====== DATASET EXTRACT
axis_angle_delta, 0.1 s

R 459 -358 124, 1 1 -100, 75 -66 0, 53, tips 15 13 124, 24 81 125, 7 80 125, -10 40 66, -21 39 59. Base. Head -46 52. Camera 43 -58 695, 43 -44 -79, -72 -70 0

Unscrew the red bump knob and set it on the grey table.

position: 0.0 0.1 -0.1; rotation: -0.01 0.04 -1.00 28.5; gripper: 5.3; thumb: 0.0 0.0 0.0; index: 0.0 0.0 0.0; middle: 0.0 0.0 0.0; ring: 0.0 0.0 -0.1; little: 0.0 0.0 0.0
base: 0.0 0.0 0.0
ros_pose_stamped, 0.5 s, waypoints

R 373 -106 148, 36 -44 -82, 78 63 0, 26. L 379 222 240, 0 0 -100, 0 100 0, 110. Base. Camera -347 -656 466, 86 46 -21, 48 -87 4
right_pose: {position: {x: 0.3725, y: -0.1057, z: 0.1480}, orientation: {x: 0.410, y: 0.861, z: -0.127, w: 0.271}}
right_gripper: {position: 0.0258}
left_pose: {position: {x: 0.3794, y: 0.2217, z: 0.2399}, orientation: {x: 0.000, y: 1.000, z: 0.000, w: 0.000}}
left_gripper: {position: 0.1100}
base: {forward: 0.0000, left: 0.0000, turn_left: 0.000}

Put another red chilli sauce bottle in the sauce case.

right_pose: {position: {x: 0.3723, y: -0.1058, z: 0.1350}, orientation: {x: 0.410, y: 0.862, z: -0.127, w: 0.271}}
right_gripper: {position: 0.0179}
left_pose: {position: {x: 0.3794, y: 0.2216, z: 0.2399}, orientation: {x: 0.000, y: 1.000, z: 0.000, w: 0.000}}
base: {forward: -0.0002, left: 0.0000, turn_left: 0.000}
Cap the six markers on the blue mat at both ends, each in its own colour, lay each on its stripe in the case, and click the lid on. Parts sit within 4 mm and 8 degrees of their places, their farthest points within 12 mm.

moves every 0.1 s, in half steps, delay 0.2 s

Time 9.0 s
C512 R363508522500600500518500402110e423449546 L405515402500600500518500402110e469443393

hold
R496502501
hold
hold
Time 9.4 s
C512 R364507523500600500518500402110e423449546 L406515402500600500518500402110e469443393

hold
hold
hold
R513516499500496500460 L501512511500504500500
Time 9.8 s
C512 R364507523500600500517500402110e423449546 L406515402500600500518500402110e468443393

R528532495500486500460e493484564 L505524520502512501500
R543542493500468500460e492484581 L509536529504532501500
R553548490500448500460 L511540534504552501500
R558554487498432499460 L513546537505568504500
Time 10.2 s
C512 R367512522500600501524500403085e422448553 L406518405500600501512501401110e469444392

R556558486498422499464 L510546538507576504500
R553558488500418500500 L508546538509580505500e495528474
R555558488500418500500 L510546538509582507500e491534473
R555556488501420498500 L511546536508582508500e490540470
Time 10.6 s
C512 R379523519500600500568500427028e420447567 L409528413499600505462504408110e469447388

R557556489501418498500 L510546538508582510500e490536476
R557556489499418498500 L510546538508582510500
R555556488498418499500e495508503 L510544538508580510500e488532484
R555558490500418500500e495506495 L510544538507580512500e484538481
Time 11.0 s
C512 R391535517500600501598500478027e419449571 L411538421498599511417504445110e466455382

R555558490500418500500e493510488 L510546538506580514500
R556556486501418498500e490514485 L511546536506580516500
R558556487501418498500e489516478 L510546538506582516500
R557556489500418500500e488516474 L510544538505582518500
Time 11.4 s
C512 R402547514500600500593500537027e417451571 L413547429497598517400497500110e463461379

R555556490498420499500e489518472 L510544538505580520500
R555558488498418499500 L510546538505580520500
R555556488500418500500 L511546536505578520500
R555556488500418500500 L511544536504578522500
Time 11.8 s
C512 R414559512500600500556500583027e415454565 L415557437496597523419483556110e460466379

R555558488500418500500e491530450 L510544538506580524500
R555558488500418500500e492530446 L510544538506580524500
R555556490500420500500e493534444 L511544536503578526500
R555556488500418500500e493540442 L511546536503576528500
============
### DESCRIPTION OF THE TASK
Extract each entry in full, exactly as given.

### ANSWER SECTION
axis_angle_delta, 0.1 s

R 459 -358 124, 1 1 -100, 75 -66 0, 53, tips 15 13 124, 24 81 125, 7 80 125, -10 40 66, -21 39 59. Base. Head -46 52. Camera 43 -58 695, 43 -44 -79, -72 -70 0

Unscrew the red bump knob and set it on the grey table.

position: 0.0 0.1 -0.1; rotation: -0.01 0.04 -1.00 28.5; gripper: 5.3; thumb: 0.0 0.0 0.0; index: 0.0 0.0 0.0; middle: 0.0 0.0 0.0; ring: 0.0 0.0 -0.1; little: 0.0 0.0 0.0
base: 0.0 0.0 0.0
ros_pose_stamped, 0.5 s, waypoints

R 373 -106 148, 36 -44 -82, 78 63 0, 26. L 379 222 240, 0 0 -100, 0 100 0, 110. Base. Camera -347 -656 466, 86 46 -21, 48 -87 4
right_pose: {position: {x: 0.3725, y: -0.1057, z: 0.1480}, orientation: {x: 0.410, y: 0.861, z: -0.127, w: 0.271}}
right_gripper: {position: 0.0258}
left_pose: {position: {x: 0.3794, y: 0.2217, z: 0.2399}, orientation: {x: 0.000, y: 1.000, z: 0.000, w: 0.000}}
left_gripper: {position: 0.1100}
base: {forward: 0.0000, left: 0.0000, turn_left: 0.000}

Put another red chilli sauce bottle in the sauce case.

right_pose: {position: {x: 0.3723, y: -0.1058, z: 0.1350}, orientation: {x: 0.410, y: 0.862, z: -0.127, w: 0.271}}
right_gripper: {position: 0.0179}
left_pose: {position: {x: 0.3794, y: 0.2216, z: 0.2399}, orientation: {x: 0.000, y: 1.000, z: 0.000, w: 0.000}}
base: {forward: -0.0002, left: 0.0000, turn_left: 0.000}
Cap the six markers on the blue mat at both ends, each in its own colour, lay each on its stripe in the case, and click the lid on. Parts sit within 4 mm and 8 degrees of their places, their farthest points within 12 mm.

moves every 0.1 s, in half steps, delay 0.2 s

Time 9.0 s
C512 R363508522500600500518500402110e423449546 L405515402500600500518500402110e469443393

hold
R496502501
hold
hold
Time 9.4 s
C512 R364507523500600500518500402110e423449546 L406515402500600500518500402110e469443393

hold
hold
hold
R513516499500496500460 L501512511500504500500
Time 9.8 s
C512 R364507523500600500517500402110e423449546 L406515402500600500518500402110e468443393

R528532495500486500460e493484564 L505524520502512501500
R543542493500468500460e492484581 L509536529504532501500
R553548490500448500460 L511540534504552501500
R558554487498432499460 L513546537505568504500
Time 10.2 s
C512 R367512522500600501524500403085e422448553 L406518405500600501512501401110e469444392

R556558486498422499464 L510546538507576504500
R553558488500418500500 L508546538509580505500e495528474
R555558488500418500500 L510546538509582507500e491534473
R555556488501420498500 L511546536508582508500e490540470
Time 10.6 s
C512 R379523519500600500568500427028e420447567 L409528413499600505462504408110e469447388

R557556489501418498500 L510546538508582510500e490536476
R557556489499418498500 L510546538508582510500
R555556488498418499500e495508503 L510544538508580510500e488532484
R555558490500418500500e495506495 L510544538507580512500e484538481
Time 11.0 s
C512 R391535517500600501598500478027e419449571 L411538421498599511417504445110e466455382

R555558490500418500500e493510488 L510546538506580514500
R556556486501418498500e490514485 L511546536506580516500
R558556487501418498500e489516478 L510546538506582516500
R557556489500418500500e488516474 L510544538505582518500
Time 11.4 s
C512 R402547514500600500593500537027e417451571 L413547429497598517400497500110e463461379

R555556490498420499500e489518472 L510544538505580520500
R555558488498418499500 L510546538505580520500
R555556488500418500500 L511546536505578520500
R555556488500418500500 L511544536504578522500
Time 11.8 s
C512 R414559512500600500556500583027e415454565 L415557437496597523419483556110e460466379

R555558488500418500500e491530450 L510544538506580524500
R555558488500418500500e492530446 L510544538506580524500
R555556490500420500500e493534444 L511544536503578526500
R555556488500418500500e493540442 L511546536503576528500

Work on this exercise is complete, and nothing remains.